秀秀又啜泣道:“小姐你莫说这话,我哭不是因为我不能嫁给他,忘不了他。而是因为我心底的那个人今日怎会是那般禽兽模样,害了您。女子最重名节,云公子怎能想出那等方法,他便是再喜欢您,也不能如此啊,这让您今后可怎么办啊。”
韶槿想哄着孩子一般拍着秀秀的肩道:“没事,你看,三爷今天不是什么也没说么。对我,也还是挺好的。过去的事就让它过去好了。”
“小姐,自从您那一次醒来以后,我也不知您是变得什么都看得开了,还是变得什么也不知晓了。三爷毕竟是男人,虽然您和云公子今日没发生何事,可这事…又怎么说得清啊。若那日,若那日我和他说清,说您早不记得他了,也许便好了,我怎么那么笨呢。”秀秀急得直跺脚。
韶槿叹了口气,道:“秀秀,别人要怎么想,我们是没法去控制的。只要记住,自己要好好活着就行。你同我说说,那云公子曾经是怎样的?”
秀秀红了红脸,又说了那云公子过往的种种,韶槿听了,以她现代人的观点看来,那云公子只能算是待人亲切有礼的,但若说对韶槿和秀秀有多好,却也并没有,只可惜她们深处在大宅门里的女子,本就没见过多少青年男子,又见到那云公子那般唇红齿白的玉面书生,先是心动了三分,难得他又温柔有礼,便已芳心暗许。至于云公子,又多喜欢韶槿,她便推断不出来了,许是同情有些,怜爱有些,男人对娇弱女子的保护欲又有一些,但任她如何分析也分析不出那所谓生死相许的爱情出来,至少,云公子,关键时刻退缩了。而原先的韶槿,选的却是刘兰芝似的决绝爱情。

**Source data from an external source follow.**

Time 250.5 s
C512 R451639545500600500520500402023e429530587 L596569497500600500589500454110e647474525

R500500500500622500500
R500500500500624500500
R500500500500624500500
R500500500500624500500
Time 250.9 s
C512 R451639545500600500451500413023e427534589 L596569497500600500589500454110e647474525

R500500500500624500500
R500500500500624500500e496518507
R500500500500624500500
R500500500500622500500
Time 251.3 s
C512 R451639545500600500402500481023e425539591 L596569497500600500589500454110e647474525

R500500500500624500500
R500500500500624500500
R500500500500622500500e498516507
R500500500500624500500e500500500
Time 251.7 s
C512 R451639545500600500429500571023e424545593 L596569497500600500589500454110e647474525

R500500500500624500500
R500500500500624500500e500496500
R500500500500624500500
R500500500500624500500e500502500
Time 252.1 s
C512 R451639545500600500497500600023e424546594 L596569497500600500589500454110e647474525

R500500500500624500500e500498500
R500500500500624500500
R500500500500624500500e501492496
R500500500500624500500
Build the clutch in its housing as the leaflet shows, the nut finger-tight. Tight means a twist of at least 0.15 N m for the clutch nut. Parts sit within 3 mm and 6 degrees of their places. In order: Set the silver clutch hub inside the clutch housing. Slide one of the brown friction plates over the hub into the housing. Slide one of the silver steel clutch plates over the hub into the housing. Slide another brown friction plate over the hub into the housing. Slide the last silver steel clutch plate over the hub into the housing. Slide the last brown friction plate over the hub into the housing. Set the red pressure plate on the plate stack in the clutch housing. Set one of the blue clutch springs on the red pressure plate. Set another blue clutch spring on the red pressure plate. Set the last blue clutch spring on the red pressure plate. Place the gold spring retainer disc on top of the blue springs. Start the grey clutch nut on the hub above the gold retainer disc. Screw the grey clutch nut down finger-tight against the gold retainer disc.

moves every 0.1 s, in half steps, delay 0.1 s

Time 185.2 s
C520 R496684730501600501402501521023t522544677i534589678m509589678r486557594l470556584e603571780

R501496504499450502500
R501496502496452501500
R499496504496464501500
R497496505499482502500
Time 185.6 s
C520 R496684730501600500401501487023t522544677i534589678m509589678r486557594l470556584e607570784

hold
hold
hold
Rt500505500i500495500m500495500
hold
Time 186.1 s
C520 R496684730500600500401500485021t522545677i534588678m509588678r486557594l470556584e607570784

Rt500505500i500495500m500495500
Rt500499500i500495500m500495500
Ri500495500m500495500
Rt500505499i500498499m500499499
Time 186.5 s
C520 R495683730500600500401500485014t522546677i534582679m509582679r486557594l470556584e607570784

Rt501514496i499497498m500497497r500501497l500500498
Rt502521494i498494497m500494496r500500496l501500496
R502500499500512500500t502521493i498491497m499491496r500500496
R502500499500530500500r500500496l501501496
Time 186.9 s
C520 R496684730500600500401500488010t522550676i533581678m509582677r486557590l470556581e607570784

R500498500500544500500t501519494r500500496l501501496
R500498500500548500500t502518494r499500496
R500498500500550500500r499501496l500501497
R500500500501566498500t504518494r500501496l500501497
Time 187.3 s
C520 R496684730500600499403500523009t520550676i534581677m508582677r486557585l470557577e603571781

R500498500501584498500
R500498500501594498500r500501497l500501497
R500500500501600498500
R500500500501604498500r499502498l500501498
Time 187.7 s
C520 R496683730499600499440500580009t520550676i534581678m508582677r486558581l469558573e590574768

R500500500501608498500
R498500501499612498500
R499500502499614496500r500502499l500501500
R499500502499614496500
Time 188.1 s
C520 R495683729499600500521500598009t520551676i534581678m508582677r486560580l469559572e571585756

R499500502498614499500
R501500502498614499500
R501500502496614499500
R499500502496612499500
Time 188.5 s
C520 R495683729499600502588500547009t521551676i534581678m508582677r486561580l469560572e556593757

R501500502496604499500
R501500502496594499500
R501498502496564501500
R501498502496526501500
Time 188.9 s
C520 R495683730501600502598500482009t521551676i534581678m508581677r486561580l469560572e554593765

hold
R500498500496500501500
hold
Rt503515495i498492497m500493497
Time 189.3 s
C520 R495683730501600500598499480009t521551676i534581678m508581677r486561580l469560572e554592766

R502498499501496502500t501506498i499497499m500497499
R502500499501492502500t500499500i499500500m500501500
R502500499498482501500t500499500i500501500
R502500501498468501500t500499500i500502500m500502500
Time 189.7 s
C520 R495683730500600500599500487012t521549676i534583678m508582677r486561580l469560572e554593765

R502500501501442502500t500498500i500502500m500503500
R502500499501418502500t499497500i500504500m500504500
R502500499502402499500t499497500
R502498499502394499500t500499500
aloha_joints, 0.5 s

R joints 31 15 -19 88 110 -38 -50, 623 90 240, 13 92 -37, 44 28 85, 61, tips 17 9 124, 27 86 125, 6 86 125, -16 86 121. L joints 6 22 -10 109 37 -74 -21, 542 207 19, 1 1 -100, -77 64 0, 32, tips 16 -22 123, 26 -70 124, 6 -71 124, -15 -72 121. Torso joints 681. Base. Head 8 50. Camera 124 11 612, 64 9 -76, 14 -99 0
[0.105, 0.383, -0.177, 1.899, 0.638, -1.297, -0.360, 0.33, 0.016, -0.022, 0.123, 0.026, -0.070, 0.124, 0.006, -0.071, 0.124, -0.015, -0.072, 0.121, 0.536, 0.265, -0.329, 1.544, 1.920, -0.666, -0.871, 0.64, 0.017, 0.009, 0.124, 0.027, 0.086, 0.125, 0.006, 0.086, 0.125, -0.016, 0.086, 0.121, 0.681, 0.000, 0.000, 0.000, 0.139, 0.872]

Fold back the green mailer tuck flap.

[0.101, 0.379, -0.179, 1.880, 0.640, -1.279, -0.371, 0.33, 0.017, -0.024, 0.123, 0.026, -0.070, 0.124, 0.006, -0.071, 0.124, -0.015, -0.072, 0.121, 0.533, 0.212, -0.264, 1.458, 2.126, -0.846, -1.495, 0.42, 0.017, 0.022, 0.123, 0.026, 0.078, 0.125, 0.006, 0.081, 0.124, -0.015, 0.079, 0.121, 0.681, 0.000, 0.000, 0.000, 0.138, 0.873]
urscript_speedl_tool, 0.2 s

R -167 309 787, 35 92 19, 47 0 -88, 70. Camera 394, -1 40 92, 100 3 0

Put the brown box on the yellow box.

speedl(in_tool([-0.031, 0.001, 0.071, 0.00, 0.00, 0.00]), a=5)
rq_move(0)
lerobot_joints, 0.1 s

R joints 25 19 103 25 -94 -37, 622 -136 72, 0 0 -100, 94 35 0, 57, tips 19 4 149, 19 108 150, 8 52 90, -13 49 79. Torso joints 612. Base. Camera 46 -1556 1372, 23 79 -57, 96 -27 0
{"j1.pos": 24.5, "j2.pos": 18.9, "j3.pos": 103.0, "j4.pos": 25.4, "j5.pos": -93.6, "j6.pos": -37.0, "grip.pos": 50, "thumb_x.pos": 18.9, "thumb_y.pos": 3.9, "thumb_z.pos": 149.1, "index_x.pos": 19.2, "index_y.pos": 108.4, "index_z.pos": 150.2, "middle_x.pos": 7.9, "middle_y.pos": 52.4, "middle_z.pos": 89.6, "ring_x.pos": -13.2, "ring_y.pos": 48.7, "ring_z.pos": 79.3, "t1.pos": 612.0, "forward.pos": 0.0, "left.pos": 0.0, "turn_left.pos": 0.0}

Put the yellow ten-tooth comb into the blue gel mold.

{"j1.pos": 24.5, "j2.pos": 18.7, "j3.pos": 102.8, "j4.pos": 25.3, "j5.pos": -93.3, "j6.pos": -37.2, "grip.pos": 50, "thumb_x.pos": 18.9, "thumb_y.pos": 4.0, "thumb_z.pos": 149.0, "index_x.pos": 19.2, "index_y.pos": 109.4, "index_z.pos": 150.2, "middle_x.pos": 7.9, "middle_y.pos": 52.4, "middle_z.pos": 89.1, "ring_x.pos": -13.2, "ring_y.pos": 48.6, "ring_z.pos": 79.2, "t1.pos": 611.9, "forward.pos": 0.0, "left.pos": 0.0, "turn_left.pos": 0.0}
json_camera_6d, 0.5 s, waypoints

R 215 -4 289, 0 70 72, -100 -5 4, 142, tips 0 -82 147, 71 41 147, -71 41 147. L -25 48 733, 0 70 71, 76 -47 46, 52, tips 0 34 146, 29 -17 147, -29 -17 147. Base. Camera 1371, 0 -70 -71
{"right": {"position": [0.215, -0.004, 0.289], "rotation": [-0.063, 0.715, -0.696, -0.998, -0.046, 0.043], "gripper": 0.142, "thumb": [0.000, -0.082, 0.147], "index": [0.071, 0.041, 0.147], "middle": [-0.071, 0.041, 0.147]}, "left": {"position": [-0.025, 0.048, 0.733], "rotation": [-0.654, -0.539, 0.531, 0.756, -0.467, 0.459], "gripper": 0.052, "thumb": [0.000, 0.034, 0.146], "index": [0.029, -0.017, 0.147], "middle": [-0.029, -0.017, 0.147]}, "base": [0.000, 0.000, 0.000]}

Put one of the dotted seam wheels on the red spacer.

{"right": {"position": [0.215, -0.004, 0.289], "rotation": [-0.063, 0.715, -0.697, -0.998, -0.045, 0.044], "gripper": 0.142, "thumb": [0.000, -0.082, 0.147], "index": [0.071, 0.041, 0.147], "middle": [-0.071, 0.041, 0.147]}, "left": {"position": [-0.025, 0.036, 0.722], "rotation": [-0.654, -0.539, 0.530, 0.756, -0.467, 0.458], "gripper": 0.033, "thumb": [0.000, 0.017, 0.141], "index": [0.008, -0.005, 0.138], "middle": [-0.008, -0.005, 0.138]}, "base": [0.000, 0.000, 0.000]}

韶槿又同秀秀说了许多,她对秀秀已不再保留,便说了许多她心目中的“一夫一妻”,“明媒正娶”的爱情向往,听的秀秀吓得连连摇头,直说自古男女便是不同,怎能如此。韶槿知一时与她也说不通,况且也许在这个时代,秀秀那样的观念才是对的,而自己的观念或许还会酿成祸事,便也不再说这,只劝秀秀莫再想那云端了。秀秀却是个刚烈的,只说今日云端对韶槿做出这般不伦之举,她又怎能再想着他?
二人这才破涕为笑,待秀秀走了。韶槿却又陷入了自己的思绪,心底的愁绪一下便涌了上来,对于这个时代的不安第一次这般明显地袭来。自己的观念与这个时代的巨大冲突,压得她有些喘不过气来。
便说那云端,在她看来不过是个生得好看的极品不负责男人罢了,但秀秀虽不满他今日行为,却还是把他说的千百般好,说他是无奈。至于云端听父亲之命娶了妻子,又想娶韶槿为妾,在秀秀看来也没什么不妥,甚至在她看来,对那时的韶槿来说,那还是一条极好的出路,毕竟云公子年轻有为,韶槿一个有“愚名”的庶女给一个已经中了秀才的嫡子做妾倒也无甚不好。男人三妻四妾,便如家常便饭一般。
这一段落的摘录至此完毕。